Les Etats-Unis ont formellement autorisé mardi l’exportation par le géant américain Nvidia de certaines de ses puces électroniques vers la Chine, sous conditions, en application du revirement politique qu’avait annoncé début décembre Donald Trump.
Cet accord autour des processeurs graphiques (GPU), très recherchés notamment pour le développement de l’intelligence artificielle (IA), concerne les puces H200, un produit qui n’est pas le plus avancé de la gamme de Nvidia.
Leur exportation vers la Chine, jusqu’à présent interdite par défaut par Washington dans le cadre de sa rivalité technologique avec Pékin, se fera désormais au cas par cas, selon un texte officiel du ministère américain du Commerce.

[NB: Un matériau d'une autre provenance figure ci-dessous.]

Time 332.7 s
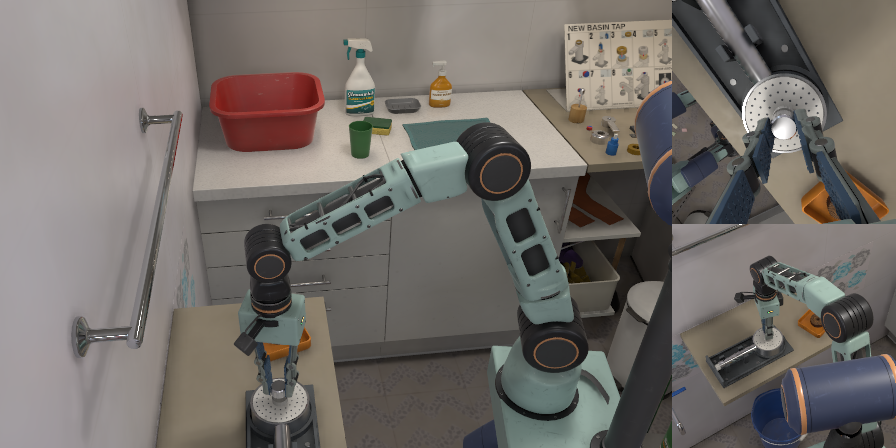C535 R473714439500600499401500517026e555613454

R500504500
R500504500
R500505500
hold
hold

Mais, selon le média spécialisé The Information, la Chine cherche de son côté à limiter les achats de puces américaines et compte drastiquement restreindre l’achat de H200 par des clients chinois à quelques exceptions, telles les laboratoires de développement ou la recherche universitaire, afin de favoriser les puces chinoises.
The Information avait précédemment indiqué que des responsables chinois demandaient aux entreprises du pays de suspendre leurs achats de H200, le temps que Pékin détermine d’éventuelles règles leur imposant l’acquisition d’un certain ratio de puces pour l’IA fabriquées en Chine par des concurrents de Nvidia.

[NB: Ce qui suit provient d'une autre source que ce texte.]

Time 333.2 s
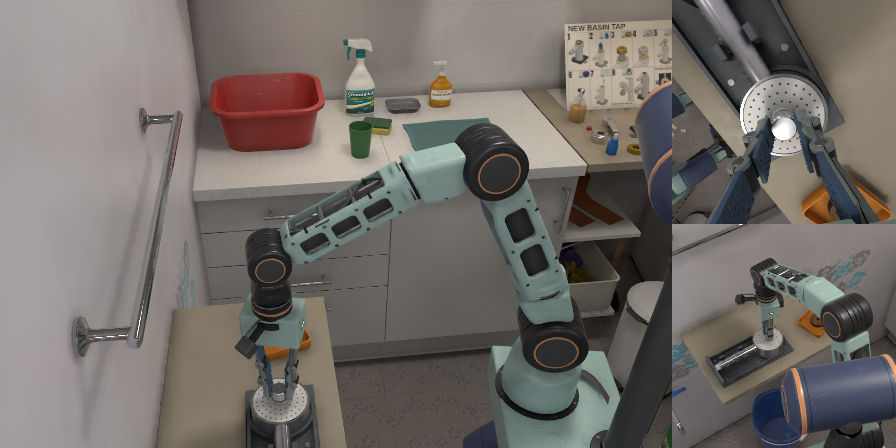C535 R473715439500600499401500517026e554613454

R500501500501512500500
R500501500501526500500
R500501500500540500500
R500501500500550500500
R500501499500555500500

Les exportations de puces américaines vers la Chine sont un sujet de tension depuis plusieurs années, l’ex-président Joe Biden puis son successeur Donald Trump craignant, en particulier, qu’elles ne soient utilisées à des fins militaires.
Dès 2022, le gouvernement Biden avait mis en place des restrictions à l’export. Nvidia y avait remédié en concevant un processeur graphique moins puissant, le H20, afin de satisfaire aux limites imposées par les Etats-Unis et pouvoir ainsi accéder au marché chinois.

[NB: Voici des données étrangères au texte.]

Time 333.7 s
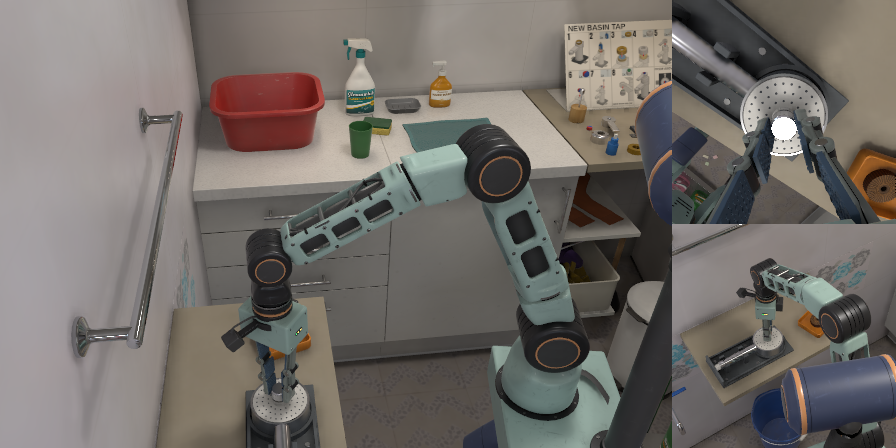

La capacité de calcul des H200 est plus de six fois supérieure à celle des H20, selon un rapport du groupe de réflexion Institute for Progress, mais elles ont environ 18 mois de retard de développement par rapport aux puces les plus sophistiquées de Nvidia, qui resteront interdites à la Chine.
Le président Trump cherche à limiter les bénéfices que peuvent tirer les entreprises chinoises de la technologie américaine, mais entend, dans le même temps, en faire un standard dominant au plan mondial, ce qui nécessite d’autoriser son exportation.
L’autorisation de vente des H200 en Chine a provoqué en décembre la colère de l’opposition démocrate à Washington, qui redoute que cette puissance de calcul ne soit utilisée par la Chine, grand adversaire des Etats-Unis, pour renforcer son arsenal militaire.
Par ailleurs, les restrictions américaines ont encouragé Pékin à accélérer tous azimuts le développement de ses propres technologies. Le patron de Nvidia, Jensen Huang, a répété à plusieurs reprises que la Chine n’était qu’à « des nanosecondes » des Etats-Unis pour la conception des semi-conducteurs avancés.
Mercredi, la start-up chinoise d’IA de premier plan Zhipu AI a d’ailleurs annoncé qu’elle avait utilisé des puces fabriquées par le géant technologique chinois Huawei pour entraîner son nouveau générateur d’images.
Zhipu AI a décrit son outil comme « le premier modèle multimodal de pointe à mener l’ensemble du processus d’entraînement en s’appuyant sur une puce produite localement » en Chine.
Cette start-up a fait une entrée fracassante en Bourse à Hong Kong la semaine dernière. Son action a depuis grimpé de 75%. C’est l’une des nombreuses introductions boursières spectaculaires de sociétés chinoises de puces et d’IA générative ces derniers mois, l’enthousiasme pour l’essor du secteur tech l’emportant chez les investisseurs sur les craintes d’une « bulle ».